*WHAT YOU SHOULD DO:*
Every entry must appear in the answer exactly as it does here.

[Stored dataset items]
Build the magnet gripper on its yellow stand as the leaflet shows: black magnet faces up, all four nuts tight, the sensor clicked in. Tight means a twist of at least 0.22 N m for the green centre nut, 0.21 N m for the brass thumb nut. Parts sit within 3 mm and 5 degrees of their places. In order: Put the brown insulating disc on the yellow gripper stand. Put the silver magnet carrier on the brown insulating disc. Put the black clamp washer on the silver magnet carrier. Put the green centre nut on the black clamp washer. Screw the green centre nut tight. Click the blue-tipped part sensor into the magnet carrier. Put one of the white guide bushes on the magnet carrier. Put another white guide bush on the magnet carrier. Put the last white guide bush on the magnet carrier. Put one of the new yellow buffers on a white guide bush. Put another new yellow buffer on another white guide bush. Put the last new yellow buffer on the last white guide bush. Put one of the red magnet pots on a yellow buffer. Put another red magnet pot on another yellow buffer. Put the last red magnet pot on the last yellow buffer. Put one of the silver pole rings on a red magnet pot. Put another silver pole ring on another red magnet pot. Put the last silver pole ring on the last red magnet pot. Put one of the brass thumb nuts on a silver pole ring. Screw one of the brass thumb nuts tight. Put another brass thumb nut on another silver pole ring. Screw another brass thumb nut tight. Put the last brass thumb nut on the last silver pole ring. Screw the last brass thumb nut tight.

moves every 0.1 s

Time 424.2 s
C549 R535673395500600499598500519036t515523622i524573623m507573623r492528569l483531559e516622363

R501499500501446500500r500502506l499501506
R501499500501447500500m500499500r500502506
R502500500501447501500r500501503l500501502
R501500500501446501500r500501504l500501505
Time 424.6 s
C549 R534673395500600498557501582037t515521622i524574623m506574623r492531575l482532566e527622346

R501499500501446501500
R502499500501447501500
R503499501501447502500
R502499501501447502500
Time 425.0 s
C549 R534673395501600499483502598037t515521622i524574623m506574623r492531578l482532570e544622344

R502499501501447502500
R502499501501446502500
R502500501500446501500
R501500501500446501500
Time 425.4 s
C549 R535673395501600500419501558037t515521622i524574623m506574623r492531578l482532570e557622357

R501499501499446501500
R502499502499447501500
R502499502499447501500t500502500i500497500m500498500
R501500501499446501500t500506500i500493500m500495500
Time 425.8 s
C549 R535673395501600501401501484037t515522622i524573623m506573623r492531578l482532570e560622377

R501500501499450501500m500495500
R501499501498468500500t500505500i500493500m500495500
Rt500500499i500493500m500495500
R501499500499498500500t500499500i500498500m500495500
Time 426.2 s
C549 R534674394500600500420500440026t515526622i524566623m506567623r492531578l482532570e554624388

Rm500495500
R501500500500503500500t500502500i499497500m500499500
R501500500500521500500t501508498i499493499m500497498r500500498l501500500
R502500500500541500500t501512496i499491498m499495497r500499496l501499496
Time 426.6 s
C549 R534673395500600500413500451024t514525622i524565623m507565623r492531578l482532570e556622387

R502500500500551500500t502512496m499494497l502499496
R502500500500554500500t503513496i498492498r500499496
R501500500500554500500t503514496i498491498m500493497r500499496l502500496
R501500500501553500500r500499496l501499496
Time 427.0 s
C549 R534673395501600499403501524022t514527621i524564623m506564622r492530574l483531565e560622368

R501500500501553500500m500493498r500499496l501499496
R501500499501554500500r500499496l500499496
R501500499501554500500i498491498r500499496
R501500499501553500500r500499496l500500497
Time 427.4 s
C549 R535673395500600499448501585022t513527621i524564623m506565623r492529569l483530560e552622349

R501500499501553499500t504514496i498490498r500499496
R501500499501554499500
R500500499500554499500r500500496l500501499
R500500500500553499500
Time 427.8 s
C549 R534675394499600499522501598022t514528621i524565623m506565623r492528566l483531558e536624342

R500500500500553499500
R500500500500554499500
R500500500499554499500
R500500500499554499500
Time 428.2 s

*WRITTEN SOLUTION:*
Build the magnet gripper on its yellow stand as the leaflet shows: black magnet faces up, all four nuts tight, the sensor clicked in. Tight means a twist of at least 0.22 N m for the green centre nut, 0.21 N m for the brass thumb nut. Parts sit within 3 mm and 5 degrees of their places. In order: Put the brown insulating disc on the yellow gripper stand. Put the silver magnet carrier on the brown insulating disc. Put the black clamp washer on the silver magnet carrier. Put the green centre nut on the black clamp washer. Screw the green centre nut tight. Click the blue-tipped part sensor into the magnet carrier. Put one of the white guide bushes on the magnet carrier. Put another white guide bush on the magnet carrier. Put the last white guide bush on the magnet carrier. Put one of the new yellow buffers on a white guide bush. Put another new yellow buffer on another white guide bush. Put the last new yellow buffer on the last white guide bush. Put one of the red magnet pots on a yellow buffer. Put another red magnet pot on another yellow buffer. Put the last red magnet pot on the last yellow buffer. Put one of the silver pole rings on a red magnet pot. Put another silver pole ring on another red magnet pot. Put the last silver pole ring on the last red magnet pot. Put one of the brass thumb nuts on a silver pole ring. Screw one of the brass thumb nuts tight. Put another brass thumb nut on another silver pole ring. Screw another brass thumb nut tight. Put the last brass thumb nut on the last silver pole ring. Screw the last brass thumb nut tight.

moves every 0.1 s

Time 424.2 s
C549 R535673395500600499598500519036t515523622i524573623m507573623r492528569l483531559e516622363

R501499500501446500500r500502506l499501506
R501499500501447500500m500499500r500502506
R502500500501447501500r500501503l500501502
R501500500501446501500r500501504l500501505
Time 424.6 s
C549 R534673395500600498557501582037t515521622i524574623m506574623r492531575l482532566e527622346

R501499500501446501500
R502499500501447501500
R503499501501447502500
R502499501501447502500
Time 425.0 s
C549 R534673395501600499483502598037t515521622i524574623m506574623r492531578l482532570e544622344

R502499501501447502500
R502499501501446502500
R502500501500446501500
R501500501500446501500
Time 425.4 s
C549 R535673395501600500419501558037t515521622i524574623m506574623r492531578l482532570e557622357

R501499501499446501500
R502499502499447501500
R502499502499447501500t500502500i500497500m500498500
R501500501499446501500t500506500i500493500m500495500
Time 425.8 s
C549 R535673395501600501401501484037t515522622i524573623m506573623r492531578l482532570e560622377

R501500501499450501500m500495500
R501499501498468500500t500505500i500493500m500495500
Rt500500499i500493500m500495500
R501499500499498500500t500499500i500498500m500495500
Time 426.2 s
C549 R534674394500600500420500440026t515526622i524566623m506567623r492531578l482532570e554624388

Rm500495500
R501500500500503500500t500502500i499497500m500499500
R501500500500521500500t501508498i499493499m500497498r500500498l501500500
R502500500500541500500t501512496i499491498m499495497r500499496l501499496
Time 426.6 s
C549 R534673395500600500413500451024t514525622i524565623m507565623r492531578l482532570e556622387

R502500500500551500500t502512496m499494497l502499496
R502500500500554500500t503513496i498492498r500499496
R501500500500554500500t503514496i498491498m500493497r500499496l502500496
R501500500501553500500r500499496l501499496
Time 427.0 s
C549 R534673395501600499403501524022t514527621i524564623m506564622r492530574l483531565e560622368

R501500500501553500500m500493498r500499496l501499496
R501500499501554500500r500499496l500499496
R501500499501554500500i498491498r500499496
R501500499501553500500r500499496l500500497
Time 427.4 s
C549 R535673395500600499448501585022t513527621i524564623m506565623r492529569l483530560e552622349

R501500499501553499500t504514496i498490498r500499496
R501500499501554499500
R500500499500554499500r500500496l500501499
R500500500500553499500
Time 427.8 s
C549 R534675394499600499522501598022t514528621i524565623m506565623r492528566l483531558e536624342

R500500500500553499500
R500500500500554499500
R500500500499554499500
R500500500499554499500
Time 428.2 s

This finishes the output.